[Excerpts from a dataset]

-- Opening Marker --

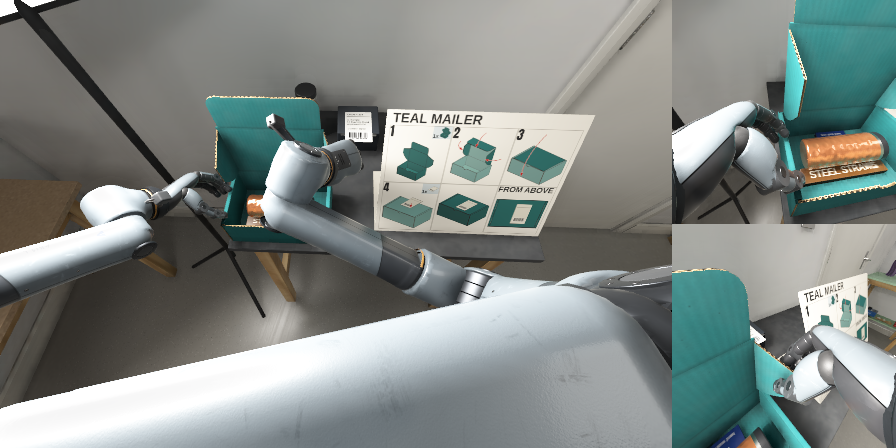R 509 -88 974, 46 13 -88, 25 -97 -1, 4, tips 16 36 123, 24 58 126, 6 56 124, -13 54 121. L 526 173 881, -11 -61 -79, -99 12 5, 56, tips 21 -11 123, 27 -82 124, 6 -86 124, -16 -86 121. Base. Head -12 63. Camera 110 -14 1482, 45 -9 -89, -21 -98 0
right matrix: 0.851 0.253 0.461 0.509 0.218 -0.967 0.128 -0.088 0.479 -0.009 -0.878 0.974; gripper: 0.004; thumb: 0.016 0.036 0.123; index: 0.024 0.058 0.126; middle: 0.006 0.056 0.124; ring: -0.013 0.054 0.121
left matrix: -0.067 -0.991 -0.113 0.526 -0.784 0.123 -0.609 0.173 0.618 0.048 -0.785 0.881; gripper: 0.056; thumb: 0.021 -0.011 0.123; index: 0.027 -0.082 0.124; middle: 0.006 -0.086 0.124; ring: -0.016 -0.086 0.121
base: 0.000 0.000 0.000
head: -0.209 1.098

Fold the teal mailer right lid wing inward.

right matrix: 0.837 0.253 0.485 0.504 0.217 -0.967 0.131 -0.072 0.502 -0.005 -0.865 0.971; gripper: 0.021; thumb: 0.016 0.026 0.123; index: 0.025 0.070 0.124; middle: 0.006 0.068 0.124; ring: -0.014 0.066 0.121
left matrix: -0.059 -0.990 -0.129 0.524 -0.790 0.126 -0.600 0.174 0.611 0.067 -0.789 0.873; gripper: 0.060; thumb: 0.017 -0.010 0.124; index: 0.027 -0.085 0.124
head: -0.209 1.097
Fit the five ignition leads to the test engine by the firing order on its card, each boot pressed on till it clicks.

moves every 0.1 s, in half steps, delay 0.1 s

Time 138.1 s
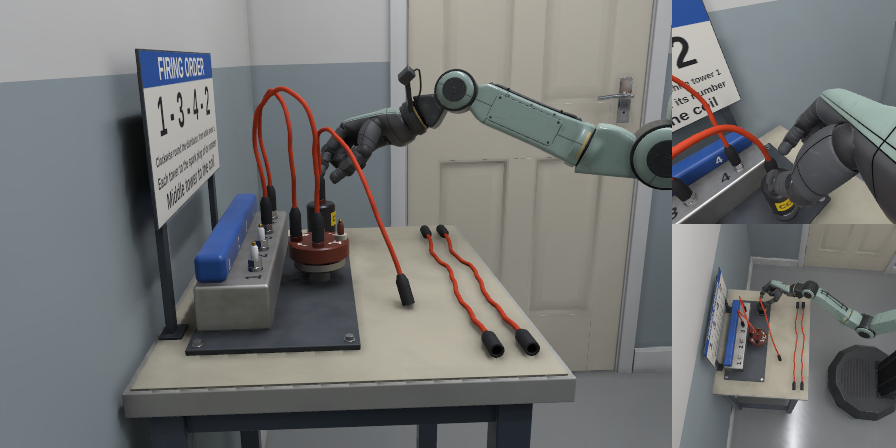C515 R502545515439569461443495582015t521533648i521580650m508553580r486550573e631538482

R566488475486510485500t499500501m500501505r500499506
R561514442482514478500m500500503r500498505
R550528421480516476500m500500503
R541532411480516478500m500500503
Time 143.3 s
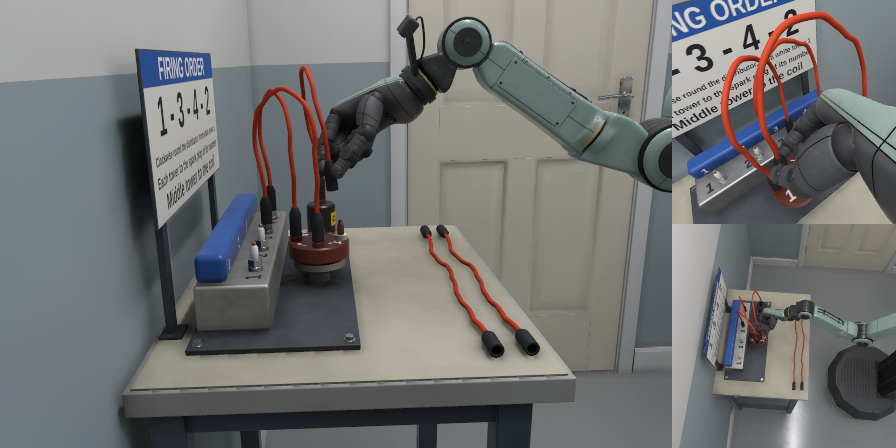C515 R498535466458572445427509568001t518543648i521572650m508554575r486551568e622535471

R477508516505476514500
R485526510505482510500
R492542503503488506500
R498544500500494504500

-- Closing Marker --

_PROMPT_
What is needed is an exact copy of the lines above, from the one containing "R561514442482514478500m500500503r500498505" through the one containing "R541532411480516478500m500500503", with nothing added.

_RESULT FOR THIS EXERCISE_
R561514442482514478500m500500503r500498505
R550528421480516476500m500500503
R541532411480516478500m500500503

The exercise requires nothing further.